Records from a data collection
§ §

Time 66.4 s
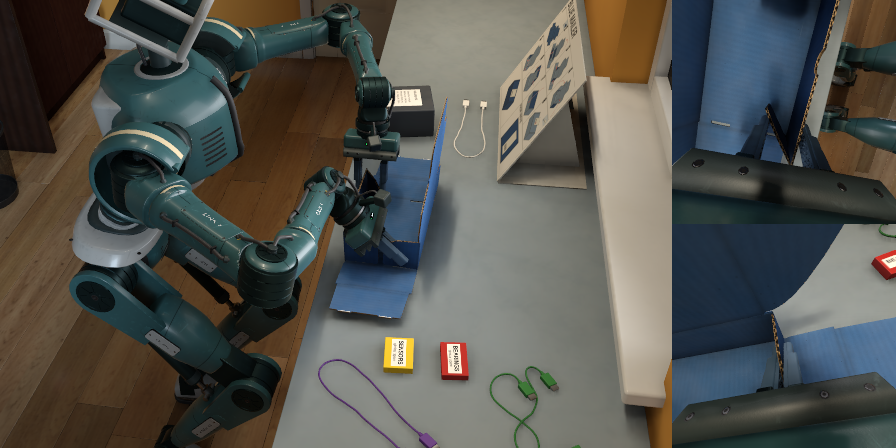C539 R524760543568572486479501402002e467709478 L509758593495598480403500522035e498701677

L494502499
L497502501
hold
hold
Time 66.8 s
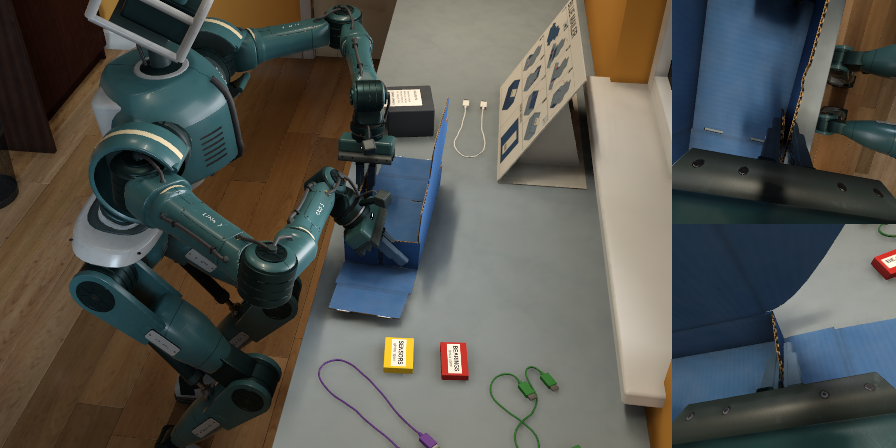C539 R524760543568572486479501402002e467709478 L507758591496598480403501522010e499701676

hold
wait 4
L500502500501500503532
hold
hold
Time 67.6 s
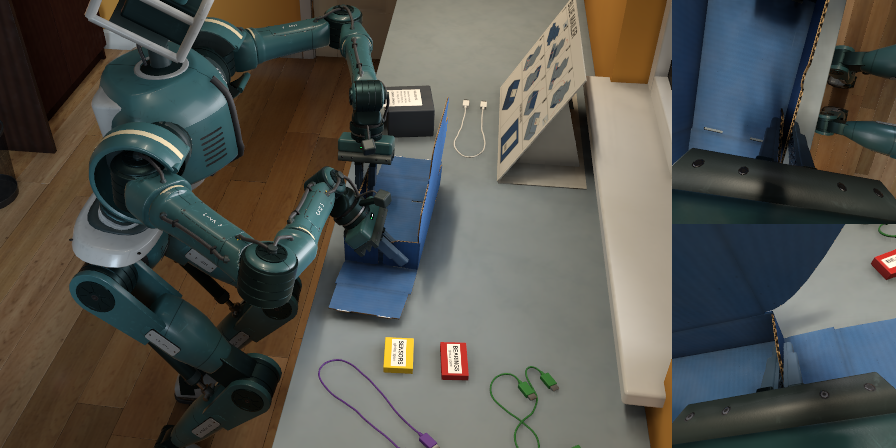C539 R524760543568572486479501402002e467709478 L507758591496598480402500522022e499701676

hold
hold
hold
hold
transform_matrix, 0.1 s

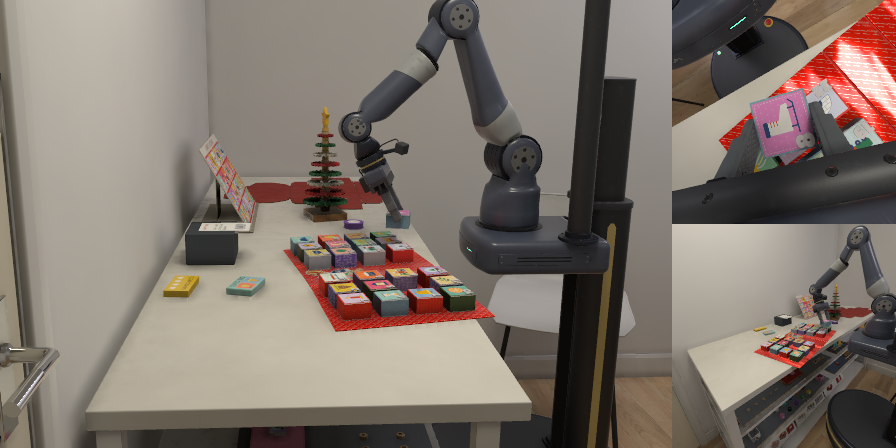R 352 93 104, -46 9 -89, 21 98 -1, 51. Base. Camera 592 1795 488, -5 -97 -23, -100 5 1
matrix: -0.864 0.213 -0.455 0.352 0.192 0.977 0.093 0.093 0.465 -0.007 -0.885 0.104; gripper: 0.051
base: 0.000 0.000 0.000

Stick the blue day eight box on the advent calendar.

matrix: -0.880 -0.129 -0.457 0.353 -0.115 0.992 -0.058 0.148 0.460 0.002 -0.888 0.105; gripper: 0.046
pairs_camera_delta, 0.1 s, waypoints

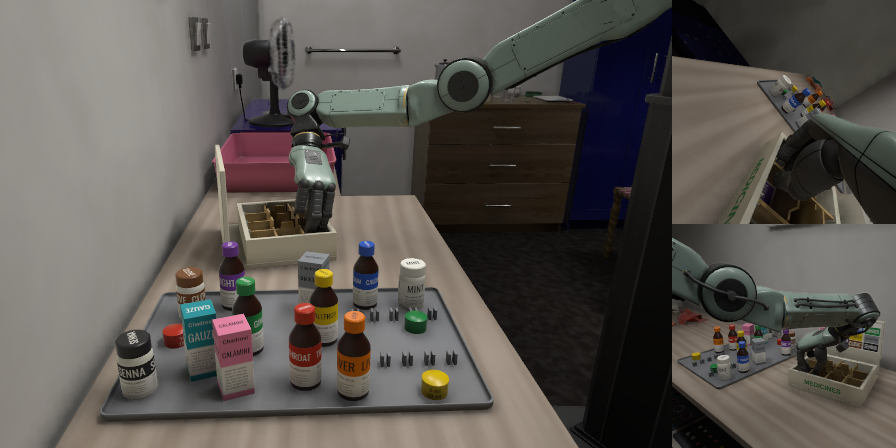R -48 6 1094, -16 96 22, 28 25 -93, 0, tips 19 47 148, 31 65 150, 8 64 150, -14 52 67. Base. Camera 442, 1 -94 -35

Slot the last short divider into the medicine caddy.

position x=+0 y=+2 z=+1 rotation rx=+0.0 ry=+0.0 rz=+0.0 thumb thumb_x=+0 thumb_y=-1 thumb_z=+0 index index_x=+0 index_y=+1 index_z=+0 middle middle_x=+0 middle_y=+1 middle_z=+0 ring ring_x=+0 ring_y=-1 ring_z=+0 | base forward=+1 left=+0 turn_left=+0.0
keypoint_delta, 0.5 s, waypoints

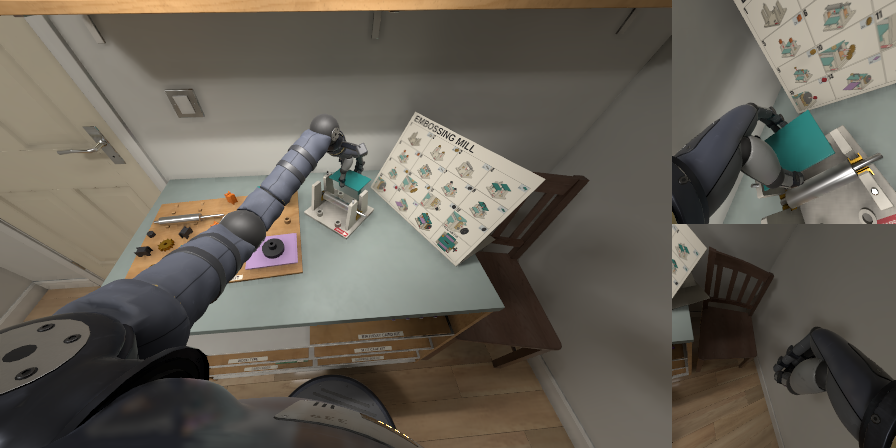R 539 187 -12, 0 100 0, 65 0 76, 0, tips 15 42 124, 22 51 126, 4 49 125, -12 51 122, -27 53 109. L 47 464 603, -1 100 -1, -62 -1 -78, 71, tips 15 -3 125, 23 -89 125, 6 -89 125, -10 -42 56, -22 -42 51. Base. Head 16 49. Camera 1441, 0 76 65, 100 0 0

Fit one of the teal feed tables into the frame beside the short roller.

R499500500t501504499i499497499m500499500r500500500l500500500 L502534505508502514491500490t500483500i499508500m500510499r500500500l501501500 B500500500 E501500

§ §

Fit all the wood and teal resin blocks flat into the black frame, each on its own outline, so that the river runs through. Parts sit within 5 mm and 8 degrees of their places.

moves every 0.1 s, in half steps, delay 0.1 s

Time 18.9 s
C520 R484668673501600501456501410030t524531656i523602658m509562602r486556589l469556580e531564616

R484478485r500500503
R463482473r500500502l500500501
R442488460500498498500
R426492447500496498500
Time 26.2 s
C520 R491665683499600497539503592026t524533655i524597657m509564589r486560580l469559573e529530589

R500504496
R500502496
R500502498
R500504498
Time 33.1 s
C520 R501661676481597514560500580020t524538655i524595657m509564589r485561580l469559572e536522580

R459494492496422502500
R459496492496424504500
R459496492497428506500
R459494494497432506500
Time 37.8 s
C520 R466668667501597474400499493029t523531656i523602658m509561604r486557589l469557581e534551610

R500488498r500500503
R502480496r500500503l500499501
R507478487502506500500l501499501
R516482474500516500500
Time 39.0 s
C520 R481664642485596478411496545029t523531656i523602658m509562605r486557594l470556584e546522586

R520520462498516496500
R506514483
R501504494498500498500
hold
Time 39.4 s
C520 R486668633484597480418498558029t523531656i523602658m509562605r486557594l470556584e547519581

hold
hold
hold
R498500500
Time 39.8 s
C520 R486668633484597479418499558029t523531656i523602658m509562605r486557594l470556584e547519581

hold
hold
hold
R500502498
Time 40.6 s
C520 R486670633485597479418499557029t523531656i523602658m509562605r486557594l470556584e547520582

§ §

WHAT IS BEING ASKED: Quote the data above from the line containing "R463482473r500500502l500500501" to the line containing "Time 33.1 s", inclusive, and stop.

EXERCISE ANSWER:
R463482473r500500502l500500501
R442488460500498498500
R426492447500496498500
Time 26.2 s
C520 R491665683499600497539503592026t524533655i524597657m509564589r486560580l469559573e529530589

R500504496
R500502496
R500502498
R500504498
Time 33.1 s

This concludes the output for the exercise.